OptimalSPARES™ Wiki / Spares optimisation
The frame
Spares optimisation
Every spare part is a bet against a failure. Hold too few and a stockout turns a quick repair into a long shutdown; hold too many and capital, storage and obsolescence quietly drain away. Spares optimisation is finding the holding that balances the two, part by part.
The two ways to be wrong
| Stockout | The part is not there when the asset needs it. A short repair becomes an extended outage while the part is expedited or made. The cost is the downtime, not the part. |
|---|---|
| Overstock | Capital sits on a shelf, insured, stored, counted and slowly going obsolete. Most storerooms carry a large tail of parts that have not moved in years. |
The two errors pull in opposite directions, so the answer is never a blanket rule like hold two of everything. It is a per-part decision driven by how much a stockout would cost and how hard the part is to get.
Not all spares are alike
| Consumables | Gaskets, filters, fasteners: low value, steady demand, easy to model with classical inventory maths. |
|---|---|
| Rotables and repairables | Assemblies that are swapped and refurbished, so the pool and the repair loop must be managed, not just the buy. |
| Insurance and capital spares | Rarely or never demanded, but catastrophic and long-lead if missing. Held on risk, not on demand history, and classical EOQ does not apply. |
Across the network: pooling and redeployment
The largest reductions often come not from a single store but from across the network. When several sites hold the same part, the aggregate safety stock can be pooled: one shared or virtual holding covers them all at a far lower total than each site stocking on its own, and an emergency at one plant can be met from another in hours rather than weeks.

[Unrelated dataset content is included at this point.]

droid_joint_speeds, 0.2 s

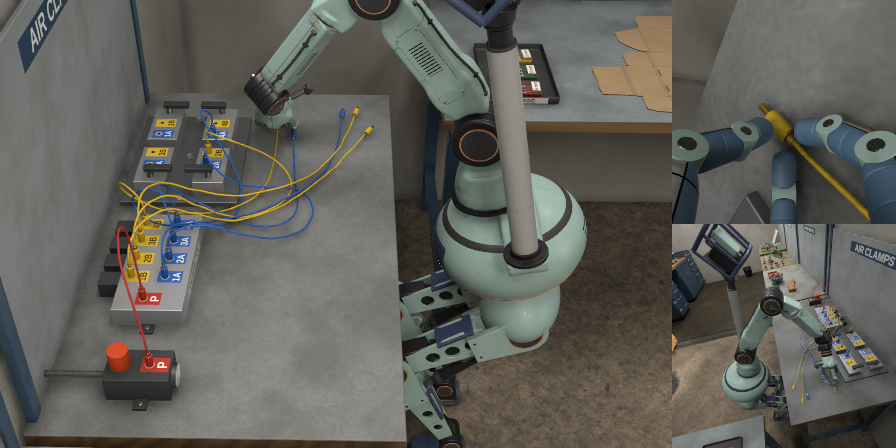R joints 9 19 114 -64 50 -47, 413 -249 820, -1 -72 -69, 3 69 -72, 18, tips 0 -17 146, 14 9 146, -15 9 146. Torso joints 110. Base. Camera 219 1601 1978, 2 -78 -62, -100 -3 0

The same cross-site view exposes the excess and obsolete stock sitting in one store that another site actually needs, so material is redeployed, resold or returned rather than written off. This only works on harmonised data, where the same physical part is recognised as the same across every site and ERP, which is why the data foundation on the next pages matters so much.
Spares serve the strategy
Spares are the physical enabler of the maintenance strategy. Reliability and RCM decide which failures are managed and how; the spare is what makes the planned job actually happen on the day. This is why criticality flows from the asset to the part: a spare is only as critical as the failure it lets you fix. The bill of materials is the link, and the criticality is inherited from the analysis on the next page.
Where OptimalSPARES™ fits
OptimalSPARES™ holds the whole picture as one model: the materials data, the asset links, the criticality, the demand history and the stocking policy. Change a criticality or a lead time and the recommended min, max and reorder move with it, so the storeroom stays matched to the plant rather than frozen at whatever was set years ago.